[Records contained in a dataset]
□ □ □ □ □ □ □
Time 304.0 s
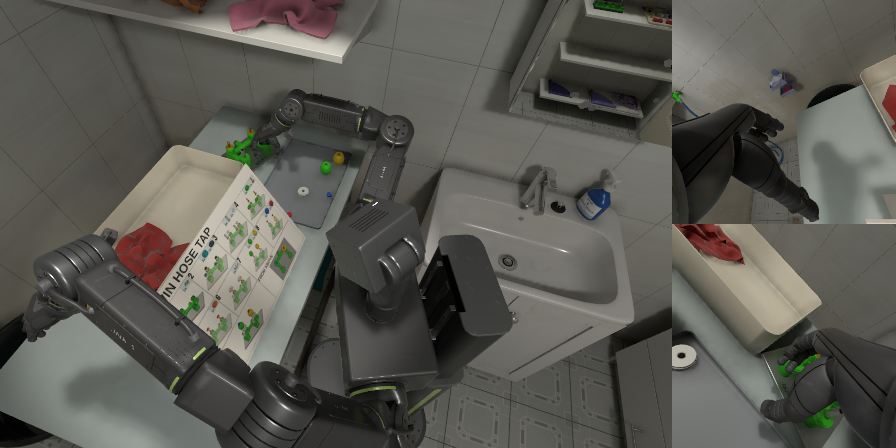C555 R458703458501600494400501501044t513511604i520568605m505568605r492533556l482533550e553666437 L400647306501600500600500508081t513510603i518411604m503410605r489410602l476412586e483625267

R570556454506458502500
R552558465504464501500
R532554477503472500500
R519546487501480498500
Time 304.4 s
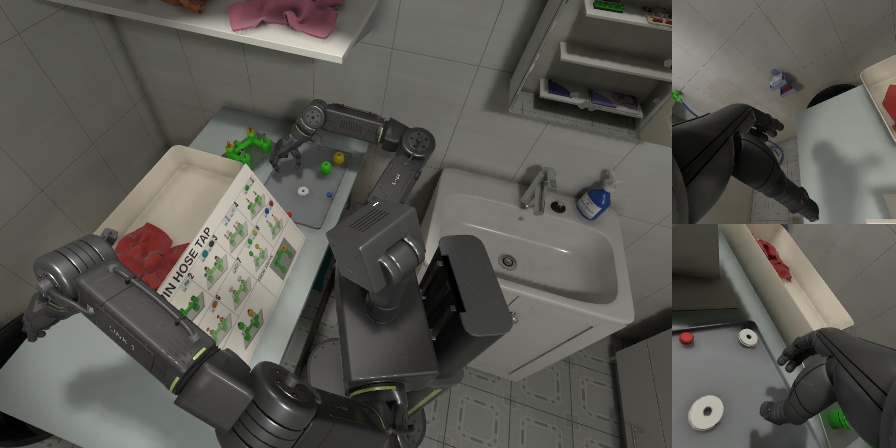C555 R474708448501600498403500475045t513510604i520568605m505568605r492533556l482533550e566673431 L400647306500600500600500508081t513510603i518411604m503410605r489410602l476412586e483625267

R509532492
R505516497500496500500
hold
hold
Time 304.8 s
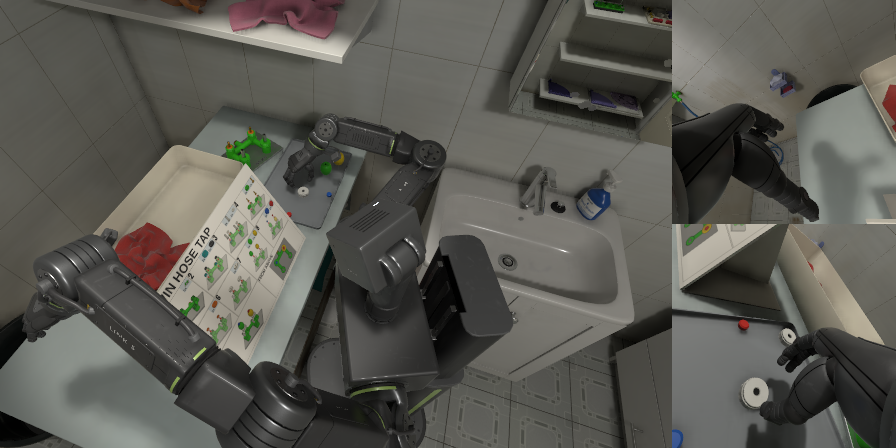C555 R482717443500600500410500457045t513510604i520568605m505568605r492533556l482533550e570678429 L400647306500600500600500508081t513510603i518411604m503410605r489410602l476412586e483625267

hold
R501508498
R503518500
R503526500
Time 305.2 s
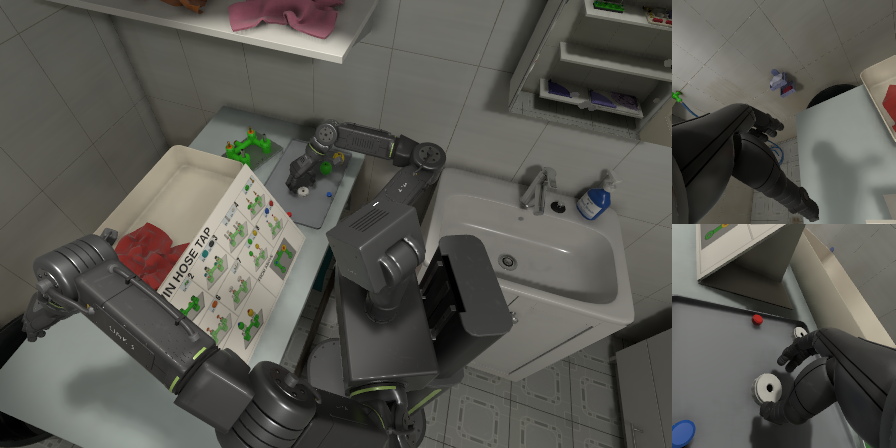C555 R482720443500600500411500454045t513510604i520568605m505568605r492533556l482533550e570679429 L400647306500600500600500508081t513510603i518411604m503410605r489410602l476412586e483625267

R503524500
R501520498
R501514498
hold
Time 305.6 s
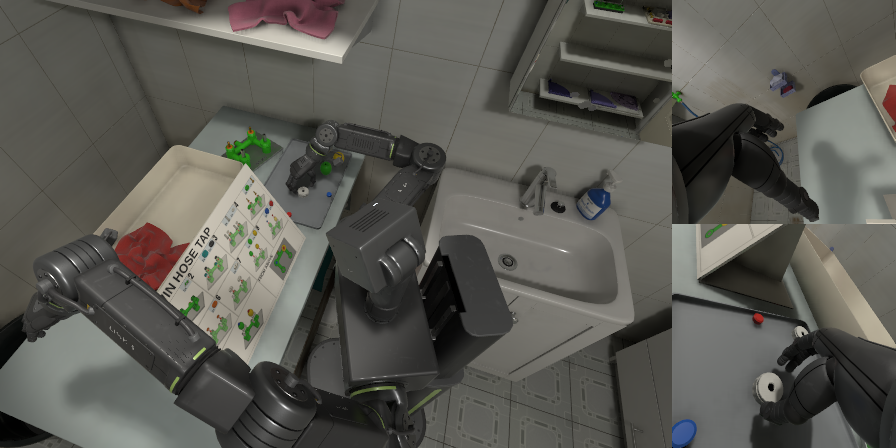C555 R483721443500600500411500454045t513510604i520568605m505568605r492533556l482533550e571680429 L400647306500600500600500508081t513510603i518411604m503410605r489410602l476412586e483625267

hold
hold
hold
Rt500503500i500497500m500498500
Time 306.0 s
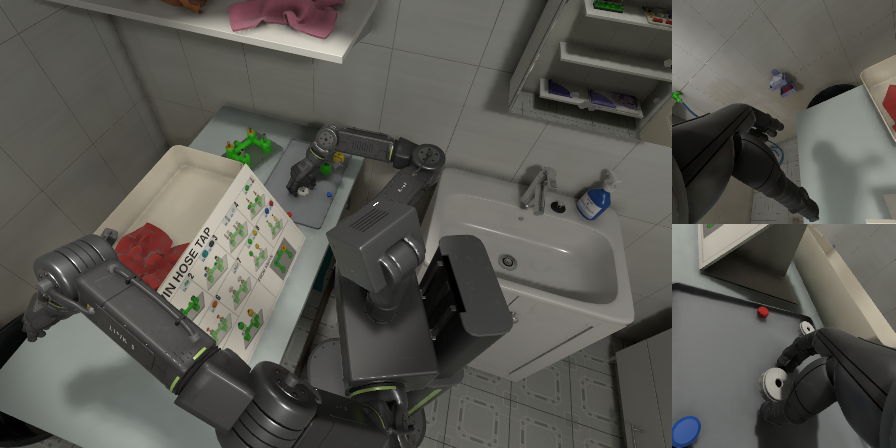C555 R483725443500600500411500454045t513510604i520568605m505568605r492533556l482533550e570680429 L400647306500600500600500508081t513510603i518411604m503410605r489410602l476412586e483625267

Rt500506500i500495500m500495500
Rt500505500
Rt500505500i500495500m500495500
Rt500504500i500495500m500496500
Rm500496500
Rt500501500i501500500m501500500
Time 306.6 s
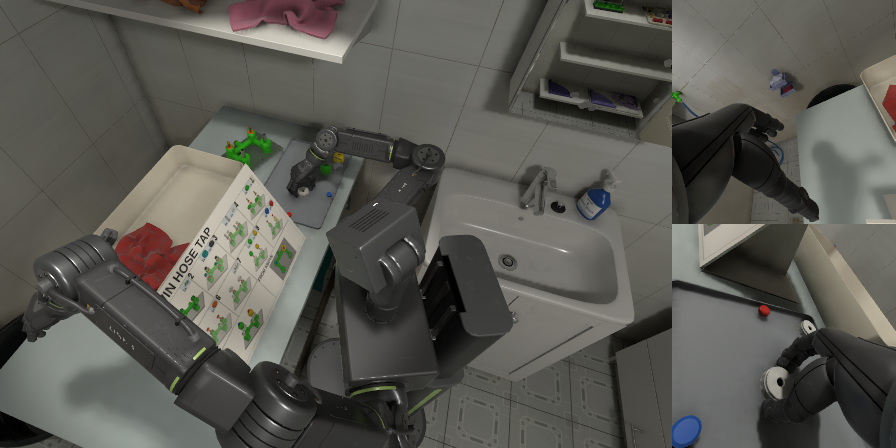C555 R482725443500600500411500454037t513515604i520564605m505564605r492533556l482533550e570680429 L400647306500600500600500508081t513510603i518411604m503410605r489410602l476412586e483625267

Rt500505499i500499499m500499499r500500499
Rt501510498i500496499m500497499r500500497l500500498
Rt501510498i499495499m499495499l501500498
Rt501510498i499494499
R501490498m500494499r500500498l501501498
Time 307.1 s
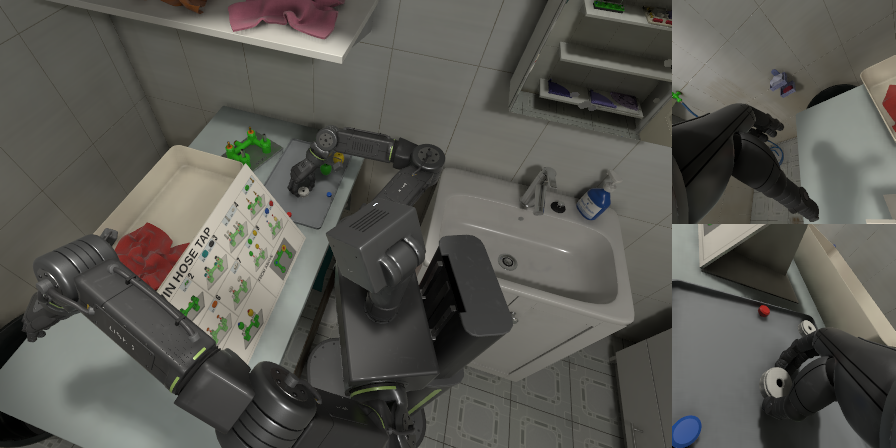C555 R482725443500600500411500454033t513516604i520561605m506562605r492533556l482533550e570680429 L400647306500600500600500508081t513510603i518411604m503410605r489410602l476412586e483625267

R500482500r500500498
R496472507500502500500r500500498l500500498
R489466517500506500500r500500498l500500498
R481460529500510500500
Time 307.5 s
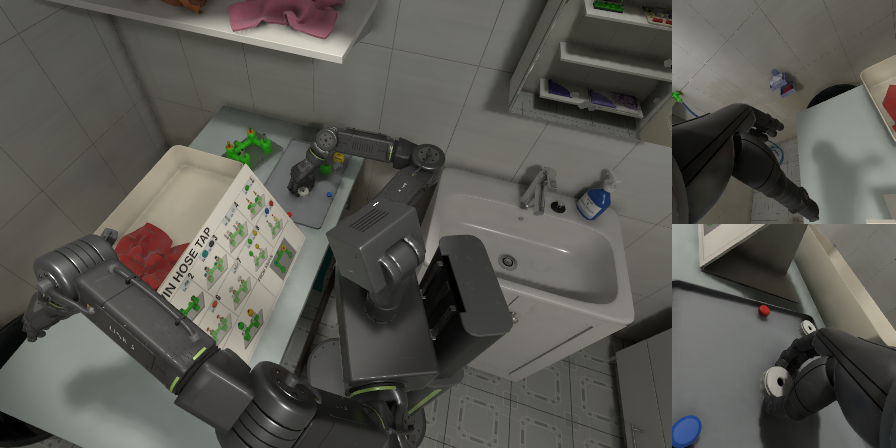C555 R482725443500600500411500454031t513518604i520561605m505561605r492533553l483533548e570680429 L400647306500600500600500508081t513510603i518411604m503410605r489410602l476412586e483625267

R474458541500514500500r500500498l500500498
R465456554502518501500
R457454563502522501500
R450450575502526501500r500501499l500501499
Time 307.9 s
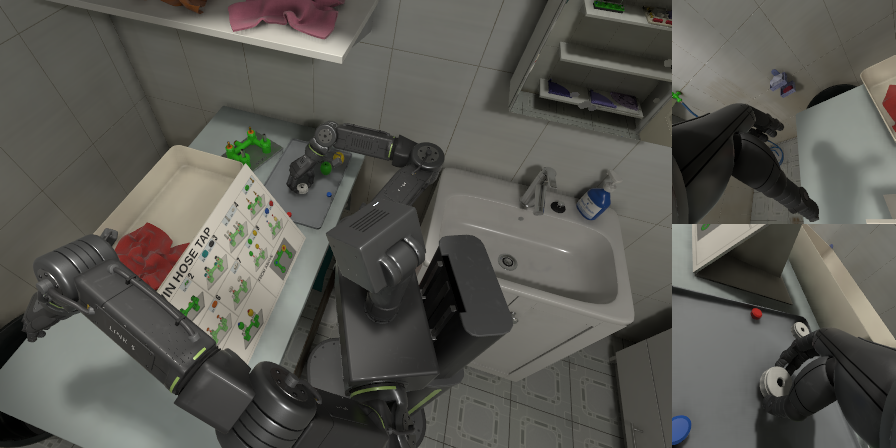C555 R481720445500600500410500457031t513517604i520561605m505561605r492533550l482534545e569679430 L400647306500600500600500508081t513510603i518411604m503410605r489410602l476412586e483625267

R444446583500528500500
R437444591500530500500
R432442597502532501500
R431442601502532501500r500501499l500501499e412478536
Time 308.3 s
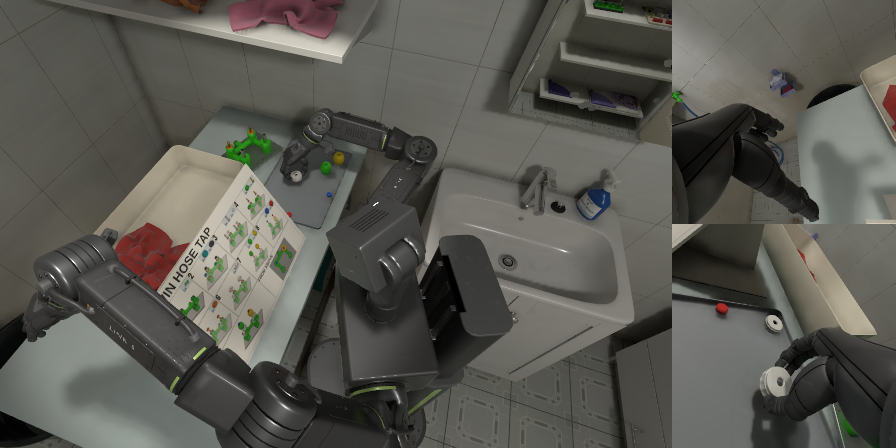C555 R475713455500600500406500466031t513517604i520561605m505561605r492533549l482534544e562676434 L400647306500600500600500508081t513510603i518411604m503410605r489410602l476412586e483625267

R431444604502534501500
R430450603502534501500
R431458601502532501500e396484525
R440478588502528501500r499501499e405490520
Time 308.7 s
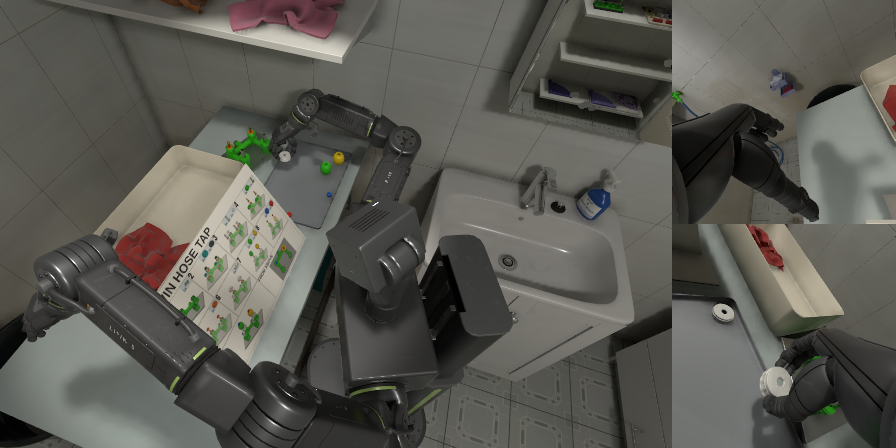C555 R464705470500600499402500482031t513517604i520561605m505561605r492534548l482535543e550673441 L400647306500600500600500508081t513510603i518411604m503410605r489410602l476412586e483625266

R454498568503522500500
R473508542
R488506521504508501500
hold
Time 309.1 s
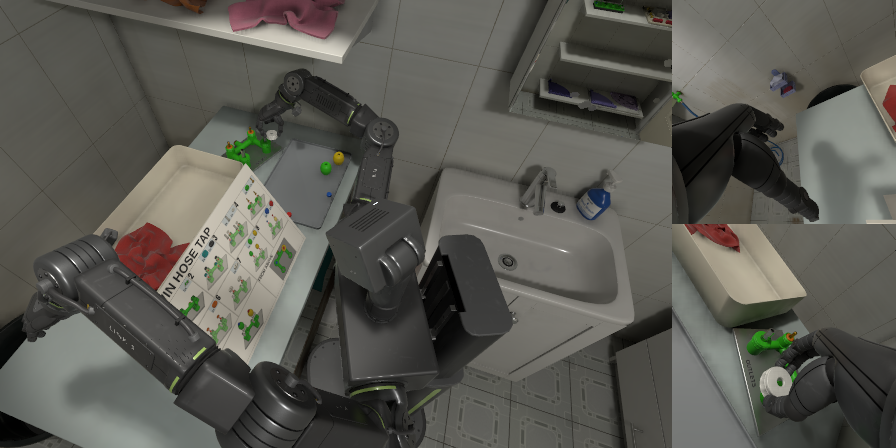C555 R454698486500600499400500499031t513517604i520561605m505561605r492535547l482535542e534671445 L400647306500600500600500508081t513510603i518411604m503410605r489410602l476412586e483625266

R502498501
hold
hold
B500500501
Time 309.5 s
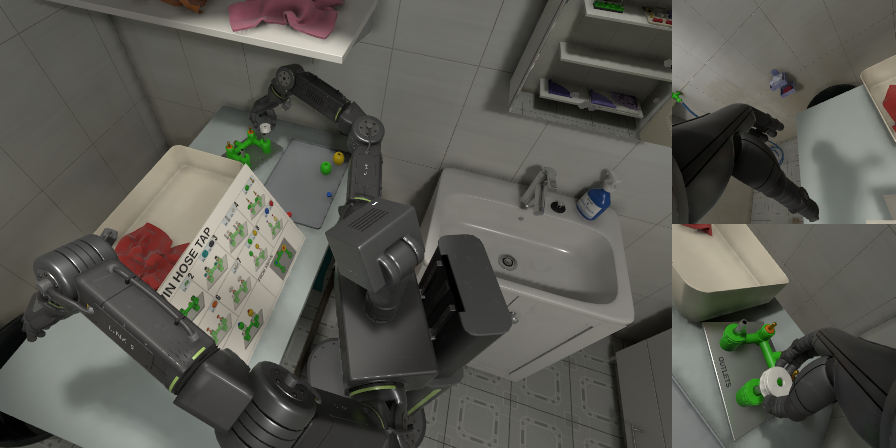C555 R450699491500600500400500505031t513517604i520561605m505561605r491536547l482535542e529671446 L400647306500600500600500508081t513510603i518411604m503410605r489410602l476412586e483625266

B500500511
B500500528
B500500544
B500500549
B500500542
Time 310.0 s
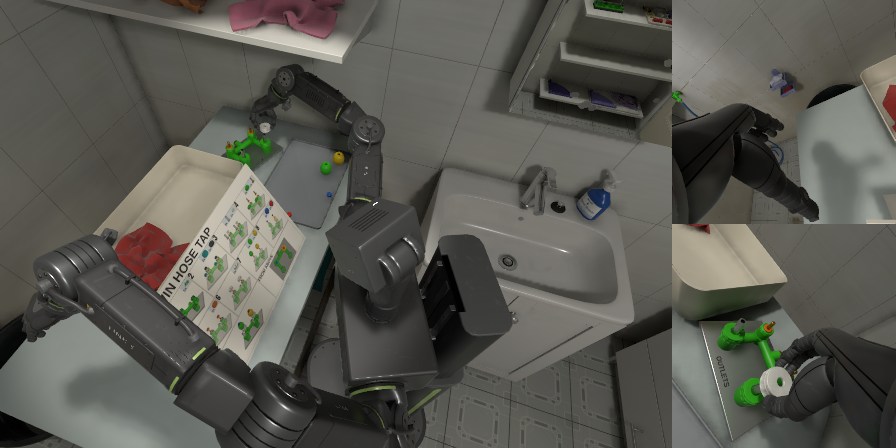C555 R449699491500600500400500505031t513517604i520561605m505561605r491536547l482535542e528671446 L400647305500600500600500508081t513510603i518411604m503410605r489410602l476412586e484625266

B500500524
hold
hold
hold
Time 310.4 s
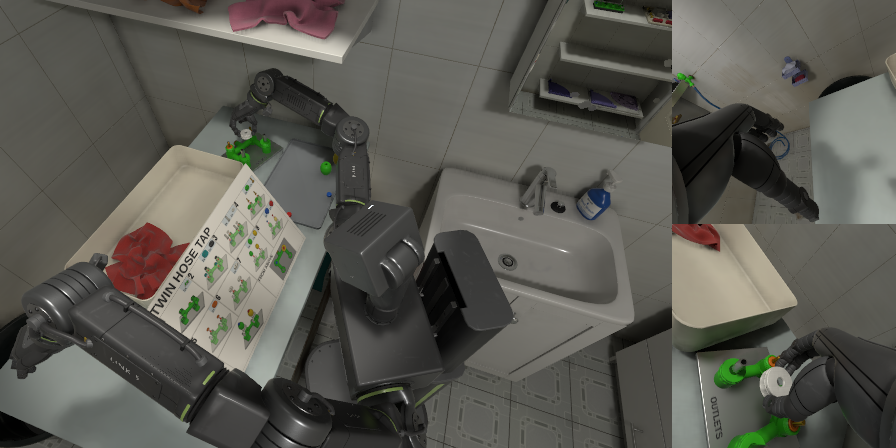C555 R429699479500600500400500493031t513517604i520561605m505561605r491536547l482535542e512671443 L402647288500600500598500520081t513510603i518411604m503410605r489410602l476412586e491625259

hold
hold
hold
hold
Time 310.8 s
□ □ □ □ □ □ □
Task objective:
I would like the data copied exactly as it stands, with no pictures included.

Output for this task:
Time 304.0 s
C555 R458703458501600494400501501044t513511604i520568605m505568605r492533556l482533550e553666437 L400647306501600500600500508081t513510603i518411604m503410605r489410602l476412586e483625267

R570556454506458502500
R552558465504464501500
R532554477503472500500
R519546487501480498500
Time 304.4 s
C555 R474708448501600498403500475045t513510604i520568605m505568605r492533556l482533550e566673431 L400647306500600500600500508081t513510603i518411604m503410605r489410602l476412586e483625267

R509532492
R505516497500496500500
hold
hold
Time 304.8 s
C555 R482717443500600500410500457045t513510604i520568605m505568605r492533556l482533550e570678429 L400647306500600500600500508081t513510603i518411604m503410605r489410602l476412586e483625267

hold
R501508498
R503518500
R503526500
Time 305.2 s
C555 R482720443500600500411500454045t513510604i520568605m505568605r492533556l482533550e570679429 L400647306500600500600500508081t513510603i518411604m503410605r489410602l476412586e483625267

R503524500
R501520498
R501514498
hold
Time 305.6 s
C555 R483721443500600500411500454045t513510604i520568605m505568605r492533556l482533550e571680429 L400647306500600500600500508081t513510603i518411604m503410605r489410602l476412586e483625267

hold
hold
hold
Rt500503500i500497500m500498500
Time 306.0 s
C555 R483725443500600500411500454045t513510604i520568605m505568605r492533556l482533550e570680429 L400647306500600500600500508081t513510603i518411604m503410605r489410602l476412586e483625267

Rt500506500i500495500m500495500
Rt500505500
Rt500505500i500495500m500495500
Rt500504500i500495500m500496500
Rm500496500
Rt500501500i501500500m501500500
Time 306.6 s
C555 R482725443500600500411500454037t513515604i520564605m505564605r492533556l482533550e570680429 L400647306500600500600500508081t513510603i518411604m503410605r489410602l476412586e483625267

Rt500505499i500499499m500499499r500500499
Rt501510498i500496499m500497499r500500497l500500498
Rt501510498i499495499m499495499l501500498
Rt501510498i499494499
R501490498m500494499r500500498l501501498
Time 307.1 s
C555 R482725443500600500411500454033t513516604i520561605m506562605r492533556l482533550e570680429 L400647306500600500600500508081t513510603i518411604m503410605r489410602l476412586e483625267

R500482500r500500498
R496472507500502500500r500500498l500500498
R489466517500506500500r500500498l500500498
R481460529500510500500
Time 307.5 s
C555 R482725443500600500411500454031t513518604i520561605m505561605r492533553l483533548e570680429 L400647306500600500600500508081t513510603i518411604m503410605r489410602l476412586e483625267

R474458541500514500500r500500498l500500498
R465456554502518501500
R457454563502522501500
R450450575502526501500r500501499l500501499
Time 307.9 s
C555 R481720445500600500410500457031t513517604i520561605m505561605r492533550l482534545e569679430 L400647306500600500600500508081t513510603i518411604m503410605r489410602l476412586e483625267

R444446583500528500500
R437444591500530500500
R432442597502532501500
R431442601502532501500r500501499l500501499e412478536
Time 308.3 s
C555 R475713455500600500406500466031t513517604i520561605m505561605r492533549l482534544e562676434 L400647306500600500600500508081t513510603i518411604m503410605r489410602l476412586e483625267

R431444604502534501500
R430450603502534501500
R431458601502532501500e396484525
R440478588502528501500r499501499e405490520
Time 308.7 s
C555 R464705470500600499402500482031t513517604i520561605m505561605r492534548l482535543e550673441 L400647306500600500600500508081t513510603i518411604m503410605r489410602l476412586e483625266

R454498568503522500500
R473508542
R488506521504508501500
hold
Time 309.1 s
C555 R454698486500600499400500499031t513517604i520561605m505561605r492535547l482535542e534671445 L400647306500600500600500508081t513510603i518411604m503410605r489410602l476412586e483625266

R502498501
hold
hold
B500500501
Time 309.5 s
C555 R450699491500600500400500505031t513517604i520561605m505561605r491536547l482535542e529671446 L400647306500600500600500508081t513510603i518411604m503410605r489410602l476412586e483625266

B500500511
B500500528
B500500544
B500500549
B500500542
Time 310.0 s
C555 R449699491500600500400500505031t513517604i520561605m505561605r491536547l482535542e528671446 L400647305500600500600500508081t513510603i518411604m503410605r489410602l476412586e484625266

B500500524
hold
hold
hold
Time 310.4 s
C555 R429699479500600500400500493031t513517604i520561605m505561605r491536547l482535542e512671443 L402647288500600500598500520081t513510603i518411604m503410605r489410602l476412586e491625259

hold
hold
hold
hold
Time 310.8 s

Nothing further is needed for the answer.